I met him first at the office, in the queue for a latte, or as I passed the treadmills at the gym. I saw two things:
- a middle-aged man with thinning grey hair and a beyond healthy beer gut.
- a small boy, arms like chopsticks, dressed in dirty grey underwear, exposed and crying.
The two bodies fused, small limbs enshrined in adult fat so the man would not exist without the boy.
I spoke: impersonal words about the germ-filled air-conditioning, the barista being slow, or how the treadmills add a mile per hour to the registered speed. He flinched, and I froze.
“That's the way of things,” he responded and clasped his arm across his stomach gripping his elbow, shielding his body. In the coffee queue, in the office, by the treadmill, I was too close, and I stepped away.

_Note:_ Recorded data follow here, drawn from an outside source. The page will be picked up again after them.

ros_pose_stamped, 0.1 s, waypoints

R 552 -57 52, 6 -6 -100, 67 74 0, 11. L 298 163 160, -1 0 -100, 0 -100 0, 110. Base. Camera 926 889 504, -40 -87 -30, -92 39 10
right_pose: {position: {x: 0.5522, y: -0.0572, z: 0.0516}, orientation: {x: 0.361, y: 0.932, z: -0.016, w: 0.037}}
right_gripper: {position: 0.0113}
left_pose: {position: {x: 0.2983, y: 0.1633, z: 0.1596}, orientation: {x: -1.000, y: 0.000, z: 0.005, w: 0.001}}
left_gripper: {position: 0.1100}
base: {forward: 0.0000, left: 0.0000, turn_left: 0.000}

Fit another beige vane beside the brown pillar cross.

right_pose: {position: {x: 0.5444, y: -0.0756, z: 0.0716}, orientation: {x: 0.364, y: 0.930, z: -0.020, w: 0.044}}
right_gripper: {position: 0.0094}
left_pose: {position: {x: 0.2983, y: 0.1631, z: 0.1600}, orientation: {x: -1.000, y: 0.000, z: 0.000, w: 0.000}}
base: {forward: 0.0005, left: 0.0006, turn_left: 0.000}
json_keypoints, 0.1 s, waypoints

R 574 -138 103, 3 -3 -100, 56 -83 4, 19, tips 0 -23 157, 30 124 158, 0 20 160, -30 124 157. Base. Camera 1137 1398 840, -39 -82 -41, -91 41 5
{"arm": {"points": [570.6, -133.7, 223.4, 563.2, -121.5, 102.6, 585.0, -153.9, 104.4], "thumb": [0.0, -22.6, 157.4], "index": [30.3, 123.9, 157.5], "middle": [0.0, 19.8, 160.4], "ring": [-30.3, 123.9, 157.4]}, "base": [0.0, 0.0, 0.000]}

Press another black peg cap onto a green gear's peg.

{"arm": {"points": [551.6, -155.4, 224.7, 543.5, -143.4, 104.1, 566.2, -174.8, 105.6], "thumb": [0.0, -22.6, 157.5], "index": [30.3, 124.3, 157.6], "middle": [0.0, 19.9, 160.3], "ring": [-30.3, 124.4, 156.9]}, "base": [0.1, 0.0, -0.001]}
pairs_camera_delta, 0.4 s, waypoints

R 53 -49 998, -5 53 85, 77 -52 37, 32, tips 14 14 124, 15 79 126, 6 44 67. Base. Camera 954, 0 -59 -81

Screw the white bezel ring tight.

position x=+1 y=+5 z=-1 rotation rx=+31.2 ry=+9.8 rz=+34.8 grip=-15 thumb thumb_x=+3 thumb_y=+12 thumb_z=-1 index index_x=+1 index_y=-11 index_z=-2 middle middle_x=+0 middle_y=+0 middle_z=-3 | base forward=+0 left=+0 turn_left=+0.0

For a moment, his chest was bare. Concentric circles of standing stones punctured his torso as proud above his chest as they were deep within his flesh. There were bloody tracks from boulders, dragged across his skin.
My hands were hot, my skin itchy, and I longed to feel the cool stone on my skin. But any touch would aggravate his wounds. I didn’t place my hand on his arm in the office, or on his shoulder in the coffee queue, or over his hand as it gripped the treadmill. I watched as he twisted his fingers together so tightly they turned to stone.
Someone touched this man too much when he was a boy dressed in dirty grey underwear and crying, so I said hello.